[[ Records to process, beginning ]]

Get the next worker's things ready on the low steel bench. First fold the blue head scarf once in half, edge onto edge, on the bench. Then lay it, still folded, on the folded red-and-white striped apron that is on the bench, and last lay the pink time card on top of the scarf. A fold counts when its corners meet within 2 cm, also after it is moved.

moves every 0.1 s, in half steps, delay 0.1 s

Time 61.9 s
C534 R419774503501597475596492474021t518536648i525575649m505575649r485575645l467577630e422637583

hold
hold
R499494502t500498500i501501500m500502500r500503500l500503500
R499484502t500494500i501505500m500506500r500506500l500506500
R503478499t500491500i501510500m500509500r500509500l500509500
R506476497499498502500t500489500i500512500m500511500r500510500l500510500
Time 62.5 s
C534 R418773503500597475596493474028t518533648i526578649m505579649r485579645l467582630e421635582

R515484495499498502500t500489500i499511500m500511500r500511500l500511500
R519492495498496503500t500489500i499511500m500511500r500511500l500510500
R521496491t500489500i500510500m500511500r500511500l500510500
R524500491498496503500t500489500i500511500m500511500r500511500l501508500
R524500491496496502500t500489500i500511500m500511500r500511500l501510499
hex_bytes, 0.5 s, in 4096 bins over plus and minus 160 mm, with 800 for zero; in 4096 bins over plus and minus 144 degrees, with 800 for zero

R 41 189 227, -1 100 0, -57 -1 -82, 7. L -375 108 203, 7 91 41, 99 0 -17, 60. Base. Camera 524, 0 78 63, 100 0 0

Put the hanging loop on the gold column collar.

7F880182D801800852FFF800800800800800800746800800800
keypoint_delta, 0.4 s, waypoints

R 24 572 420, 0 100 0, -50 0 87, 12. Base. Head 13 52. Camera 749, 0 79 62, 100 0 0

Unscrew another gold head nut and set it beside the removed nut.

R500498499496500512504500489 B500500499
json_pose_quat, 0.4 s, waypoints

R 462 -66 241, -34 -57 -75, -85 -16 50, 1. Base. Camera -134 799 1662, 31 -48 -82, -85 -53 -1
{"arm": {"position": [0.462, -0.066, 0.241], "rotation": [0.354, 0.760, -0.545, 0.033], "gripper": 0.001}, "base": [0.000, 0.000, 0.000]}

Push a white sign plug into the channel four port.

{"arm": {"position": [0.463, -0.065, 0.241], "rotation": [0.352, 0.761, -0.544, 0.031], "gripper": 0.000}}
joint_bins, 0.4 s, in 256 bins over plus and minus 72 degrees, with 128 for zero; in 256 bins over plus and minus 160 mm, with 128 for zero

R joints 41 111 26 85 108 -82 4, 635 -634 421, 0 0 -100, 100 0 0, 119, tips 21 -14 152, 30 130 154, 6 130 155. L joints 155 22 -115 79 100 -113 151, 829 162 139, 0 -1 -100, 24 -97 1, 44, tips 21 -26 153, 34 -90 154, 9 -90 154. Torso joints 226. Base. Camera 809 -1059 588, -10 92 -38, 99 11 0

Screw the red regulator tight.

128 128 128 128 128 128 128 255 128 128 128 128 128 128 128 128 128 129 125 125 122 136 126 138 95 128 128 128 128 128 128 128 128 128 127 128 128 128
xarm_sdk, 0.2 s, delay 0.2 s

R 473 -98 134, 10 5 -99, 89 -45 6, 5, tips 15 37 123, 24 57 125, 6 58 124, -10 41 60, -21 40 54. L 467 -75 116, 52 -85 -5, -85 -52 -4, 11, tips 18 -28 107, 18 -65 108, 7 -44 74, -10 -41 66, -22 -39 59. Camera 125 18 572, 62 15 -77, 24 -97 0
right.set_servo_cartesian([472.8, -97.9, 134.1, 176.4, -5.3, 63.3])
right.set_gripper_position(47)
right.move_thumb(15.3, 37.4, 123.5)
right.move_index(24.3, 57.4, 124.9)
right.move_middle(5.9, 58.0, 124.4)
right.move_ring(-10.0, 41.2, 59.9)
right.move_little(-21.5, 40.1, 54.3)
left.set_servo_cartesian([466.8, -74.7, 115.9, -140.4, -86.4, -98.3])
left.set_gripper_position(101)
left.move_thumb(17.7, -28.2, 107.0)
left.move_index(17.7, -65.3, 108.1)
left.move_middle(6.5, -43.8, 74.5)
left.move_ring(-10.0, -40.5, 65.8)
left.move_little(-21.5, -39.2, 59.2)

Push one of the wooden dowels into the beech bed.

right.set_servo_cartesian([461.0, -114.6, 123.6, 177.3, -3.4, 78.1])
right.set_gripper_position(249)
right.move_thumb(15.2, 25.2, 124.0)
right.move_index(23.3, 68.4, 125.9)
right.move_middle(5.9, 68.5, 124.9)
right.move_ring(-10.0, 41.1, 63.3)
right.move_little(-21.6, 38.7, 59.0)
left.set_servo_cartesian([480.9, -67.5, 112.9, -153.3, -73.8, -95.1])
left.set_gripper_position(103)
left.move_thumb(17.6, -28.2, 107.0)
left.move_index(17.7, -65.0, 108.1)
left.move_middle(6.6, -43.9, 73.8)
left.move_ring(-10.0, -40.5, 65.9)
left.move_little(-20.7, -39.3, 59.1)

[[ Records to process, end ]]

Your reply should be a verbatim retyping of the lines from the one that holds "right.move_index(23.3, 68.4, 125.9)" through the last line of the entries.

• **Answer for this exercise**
right.move_index(23.3, 68.4, 125.9)
right.move_middle(5.9, 68.5, 124.9)
right.move_ring(-10.0, 41.1, 63.3)
right.move_little(-21.6, 38.7, 59.0)
left.set_servo_cartesian([480.9, -67.5, 112.9, -153.3, -73.8, -95.1])
left.set_gripper_position(103)
left.move_thumb(17.6, -28.2, 107.0)
left.move_index(17.7, -65.0, 108.1)
left.move_middle(6.6, -43.9, 73.8)
left.move_ring(-10.0, -40.5, 65.9)
left.move_little(-20.7, -39.3, 59.1)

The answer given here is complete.